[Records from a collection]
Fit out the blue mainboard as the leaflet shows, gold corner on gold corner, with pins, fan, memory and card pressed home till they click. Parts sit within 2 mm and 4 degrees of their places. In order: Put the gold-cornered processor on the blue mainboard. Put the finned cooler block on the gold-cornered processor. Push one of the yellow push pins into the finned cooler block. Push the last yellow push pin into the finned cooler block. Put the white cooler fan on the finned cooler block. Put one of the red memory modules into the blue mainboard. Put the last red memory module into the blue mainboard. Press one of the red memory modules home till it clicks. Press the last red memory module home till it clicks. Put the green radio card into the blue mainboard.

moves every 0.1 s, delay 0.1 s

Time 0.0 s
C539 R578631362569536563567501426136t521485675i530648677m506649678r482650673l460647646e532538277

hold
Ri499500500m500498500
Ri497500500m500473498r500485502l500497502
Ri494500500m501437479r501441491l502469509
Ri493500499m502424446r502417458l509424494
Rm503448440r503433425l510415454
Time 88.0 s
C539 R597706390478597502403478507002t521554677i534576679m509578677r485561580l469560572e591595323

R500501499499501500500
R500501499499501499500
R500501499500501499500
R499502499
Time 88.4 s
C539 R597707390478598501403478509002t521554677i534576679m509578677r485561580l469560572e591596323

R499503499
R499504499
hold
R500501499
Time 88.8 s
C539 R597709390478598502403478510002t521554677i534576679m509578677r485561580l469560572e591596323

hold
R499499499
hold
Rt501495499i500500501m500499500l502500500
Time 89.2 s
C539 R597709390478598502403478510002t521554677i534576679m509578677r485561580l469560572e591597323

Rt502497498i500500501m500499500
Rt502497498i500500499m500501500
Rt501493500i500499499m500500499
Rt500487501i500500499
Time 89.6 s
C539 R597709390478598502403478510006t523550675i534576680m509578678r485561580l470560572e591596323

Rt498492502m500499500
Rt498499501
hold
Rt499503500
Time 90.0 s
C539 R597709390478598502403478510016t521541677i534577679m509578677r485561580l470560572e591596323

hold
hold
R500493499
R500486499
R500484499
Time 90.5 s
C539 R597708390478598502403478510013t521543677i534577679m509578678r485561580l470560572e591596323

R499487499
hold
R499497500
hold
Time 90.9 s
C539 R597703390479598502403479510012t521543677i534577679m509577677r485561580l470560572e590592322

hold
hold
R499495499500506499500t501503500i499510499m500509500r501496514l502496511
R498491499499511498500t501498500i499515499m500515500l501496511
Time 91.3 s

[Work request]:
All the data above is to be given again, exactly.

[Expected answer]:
Fit out the blue mainboard as the leaflet shows, gold corner on gold corner, with pins, fan, memory and card pressed home till they click. Parts sit within 2 mm and 4 degrees of their places. In order: Put the gold-cornered processor on the blue mainboard. Put the finned cooler block on the gold-cornered processor. Push one of the yellow push pins into the finned cooler block. Push the last yellow push pin into the finned cooler block. Put the white cooler fan on the finned cooler block. Put one of the red memory modules into the blue mainboard. Put the last red memory module into the blue mainboard. Press one of the red memory modules home till it clicks. Press the last red memory module home till it clicks. Put the green radio card into the blue mainboard.

moves every 0.1 s, delay 0.1 s

Time 0.0 s
C539 R578631362569536563567501426136t521485675i530648677m506649678r482650673l460647646e532538277

hold
Ri499500500m500498500
Ri497500500m500473498r500485502l500497502
Ri494500500m501437479r501441491l502469509
Ri493500499m502424446r502417458l509424494
Rm503448440r503433425l510415454
Time 88.0 s
C539 R597706390478597502403478507002t521554677i534576679m509578677r485561580l469560572e591595323

R500501499499501500500
R500501499499501499500
R500501499500501499500
R499502499
Time 88.4 s
C539 R597707390478598501403478509002t521554677i534576679m509578677r485561580l469560572e591596323

R499503499
R499504499
hold
R500501499
Time 88.8 s
C539 R597709390478598502403478510002t521554677i534576679m509578677r485561580l469560572e591596323

hold
R499499499
hold
Rt501495499i500500501m500499500l502500500
Time 89.2 s
C539 R597709390478598502403478510002t521554677i534576679m509578677r485561580l469560572e591597323

Rt502497498i500500501m500499500
Rt502497498i500500499m500501500
Rt501493500i500499499m500500499
Rt500487501i500500499
Time 89.6 s
C539 R597709390478598502403478510006t523550675i534576680m509578678r485561580l470560572e591596323

Rt498492502m500499500
Rt498499501
hold
Rt499503500
Time 90.0 s
C539 R597709390478598502403478510016t521541677i534577679m509578677r485561580l470560572e591596323

hold
hold
R500493499
R500486499
R500484499
Time 90.5 s
C539 R597708390478598502403478510013t521543677i534577679m509578678r485561580l470560572e591596323

R499487499
hold
R499497500
hold
Time 90.9 s
C539 R597703390479598502403479510012t521543677i534577679m509577677r485561580l470560572e590592322

hold
hold
R499495499500506499500t501503500i499510499m500509500r501496514l502496511
R498491499499511498500t501498500i499515499m500515500l501496511
Time 91.3 s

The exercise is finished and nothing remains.